East_Shore,_Staten_Island East_Shore,_Staten_Island

East Shore, Staten Island - Definition and Overview

Related Words: Back, Bank, Beach, Beam, Bear, Berm, Board, Border, Brace, Brim, Broadside, Buttress, Cheek, Chop, Coast

The term East Shore is frequently applied to a series of neighborhoods within New York City, USA's borough of Staten Island.

Precise parameters vary, but the most commonly-used definition of the East Shore is that is stretches from the Verrazano-Narrows Bridge and the Staten Island Expressway, or some line slightly south of this, on the north, to the southern property lines of the Staten Island Unit of the Gateway National Recreation Area (formerly known as Great Kills Park) and United Hebrew Cemetery on the south, and from the Lower New York Bay on the east to the western boundaries of ZIP Codes 10304, 10305 and 10306, on the west. This definition places such Staten Island neighborhoods as Arrochar, South Beach, Grasmere, Dongan Hills, Grant City, Midland Beach, New Dorp, Oakwood, Richmondtown, and Bay Terrace, along with part of Todt Hill, within the East Shore.

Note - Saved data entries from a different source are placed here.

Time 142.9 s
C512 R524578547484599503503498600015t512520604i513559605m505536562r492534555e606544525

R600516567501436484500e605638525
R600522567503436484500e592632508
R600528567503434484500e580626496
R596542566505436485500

Like all of Staten Island except for the North Shore, the East Shore was mostly farmland until residential home construction burgeoned after World War II. Many small, one-family homes sprung up on the East Shore in the 1950s, with new home construction accelerating rapidly after the Verrazano-Narrows Bridge, which links Staten Island with Brooklyn, opened in November 1964. The opening of the bridge brought a wave of transplants from Brooklyn, especially from neighborhoods such as Flatbush, which many white (especially Italian-American) families sought to leave because African Americans were relocating there from the Southern States. As a result, the East Shore became the most politically conservative ,some say, of New York City.

The commercial core of the East Shore can be found in New Dorp, which also happens to be at the region's geographic center. Points of interest located on the East Shore include Historic Richmond Town, the nearby Tibetan Museum on Lighthouse Hill, Moravian Cemetery (where members of the Vanderbilt family are buried) and a significant portion of the Staten Island Greenbelt.